I fear there's a more fundamental shift going on here than just digital replacing analog.
I fear there's a more fundamental shift going on here than just digital replacing analog. I've felt for a while now that what may really be happening is that photography itself, all of it, is beginning to go by the wayside as a standalone activity.
Film usage is dropping, digital camera usage is dropping, smartphones and tablets are everywhere. But these replacement technologies are not replacing earlier photographic tools. They are redefining photography itself from something that was a tangible pursuit worthy of time, patience, and thought, into something that is simply an uncontrolled throwaway behavior.
Photography as it's own destination for the masses is on the wane. Photographic behavior, as in quick! do that again! let me get that! followed by an equally quick look-see on a gadget, followed by it's all deleted and/or never looked at again, is now the norm. It's the act, the behavior, of snapping and quickly looking (or not even that), followed by disposal, that counts. Not the picture that counts.

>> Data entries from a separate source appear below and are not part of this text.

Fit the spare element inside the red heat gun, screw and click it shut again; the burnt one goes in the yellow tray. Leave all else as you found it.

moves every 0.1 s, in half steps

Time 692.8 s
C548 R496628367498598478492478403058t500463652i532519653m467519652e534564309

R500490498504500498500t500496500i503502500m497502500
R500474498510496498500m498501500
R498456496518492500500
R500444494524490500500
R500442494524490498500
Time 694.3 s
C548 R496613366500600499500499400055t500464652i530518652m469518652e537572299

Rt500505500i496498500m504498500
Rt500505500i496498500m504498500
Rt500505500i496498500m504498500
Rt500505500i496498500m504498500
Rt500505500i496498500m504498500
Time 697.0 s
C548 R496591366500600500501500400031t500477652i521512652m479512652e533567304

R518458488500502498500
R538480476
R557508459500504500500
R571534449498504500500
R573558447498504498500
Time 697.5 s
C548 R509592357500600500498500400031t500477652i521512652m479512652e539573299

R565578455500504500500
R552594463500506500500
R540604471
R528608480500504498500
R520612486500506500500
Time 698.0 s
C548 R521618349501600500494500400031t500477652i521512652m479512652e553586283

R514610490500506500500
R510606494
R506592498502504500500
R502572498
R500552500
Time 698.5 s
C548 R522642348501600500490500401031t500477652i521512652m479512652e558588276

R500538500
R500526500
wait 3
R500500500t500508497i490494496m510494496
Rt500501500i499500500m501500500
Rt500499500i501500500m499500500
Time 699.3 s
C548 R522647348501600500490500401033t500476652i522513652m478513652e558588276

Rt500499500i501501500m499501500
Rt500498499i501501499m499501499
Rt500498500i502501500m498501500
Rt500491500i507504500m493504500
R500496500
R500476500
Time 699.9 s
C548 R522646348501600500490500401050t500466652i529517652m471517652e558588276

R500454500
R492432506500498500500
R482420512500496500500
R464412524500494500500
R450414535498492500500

The picture is now nothing more than a temporary consequence of the behavior. Not the reason to engage in the behavior.
And there is precious little need for film or cameras or a photographic industry to support those fleeting, in-the-blink-of-an-eye behaviors. And soon enough, there is about to be a photo technology available to all to actually support nothing more than those random thoughtless blinked behaviors.
Photography is morphing from thoughtful action-based to thoughtless reaction-based. Like having your leg involuntarily jerk when the doctor hits your knee with that little rubber mallet.
And so the cost of film continues to rise...
Ken
"The demand for film products is continuously decreasing"
Fujifilm may go away. Kodak may go away. But there are still smaller companies out there who are willing to fill the gaps. To be honest I feel much sorrier for those who have invested their lives in digital. Their world is also starting to change but I am afraid that it will be much harder to keep digital technology alive as a cottage industry than film.
I fear there's a more fundamental shift going on here than just digital replacing analog. I've felt for a while now that what may really be happening is that photography itself, all of it, is beginning to go by the wayside as a standalone activity.
Film usage is dropping, digital camera usage is dropping, smartphones and tablets are everywhere. But these replacement technologies are not replacing earlier photographic tools. They are redefining photography itself from something that was a tangible pursuit worthy of time, patience, and thought, into something that is simply an uncontrolled throwaway behavior.
Photography as it's own destination for the masses is on the wane. Photographic behavior, as in quick! do that again! let me get that! followed by an equally quick look-see on a gadget, followed by it's all deleted and/or never looked at again, is now the norm. It's the act, the behavior, of snapping and quickly looking (or not even that), followed by disposal, that counts. Not the picture that counts.
The picture is now nothing more than a temporary consequence of the behavior. Not the reason to engage in the behavior.
And there is precious little need for film or cameras or a photographic industry to support those fleeting, in-the-blink-of-an-eye behaviors. And soon enough, there is about to be a photo technology available to all to actually support nothing more than those random thoughtless blinked behaviors.
Photography is morphing from thoughtful action-based to thoughtless reaction-based. Like having your leg involuntarily jerk when the doctor hits your knee with that little rubber mallet.
And so the cost of film continues to rise...
I'd feel a little bit better if Fujifilm at least pretended to market their films to try to broaden the appeal.
A rise in the cost of film however steep (realistically a roll of 35mm Velvia 50 will soon retail around $40+), is better than cutting out two or three films from their line up.
I'd feel a little bit better if Fujifilm at least pretended to market their films to try to broaden the appeal.
I think everything has moved to the instant gratification mode and photography is in that line up too.
I agree that many things happen seemingly instantly but I don't think that it is necessarily instant gratification.
What I'm saying is that it isn't that people aren't willing to wait a bit for a nice framed print to put on their wall, rather that it is our ability to communicate in real time with both voice and video from wherever we are has changed; we are no longer constrained by the physics of posting a letter or finding a pay phone or waiting to get home.
It is the banal everyday chatter of our lives that is changing.
I'd say that in the modern world, with instant communication, we are subject to far more banal chatter than ever before. The slowness of film processing, the slowness of newspapers, the slowness of postal letters, helped limit what was said, thus mitigating somewhat the banality of everyday life.
Now, it seems every "photograph" is up on the web and being viewed in seconds after it was taken. No matter how good it is, more eyes are seeing it than ever.
Thus is gets harder and harder to see quality.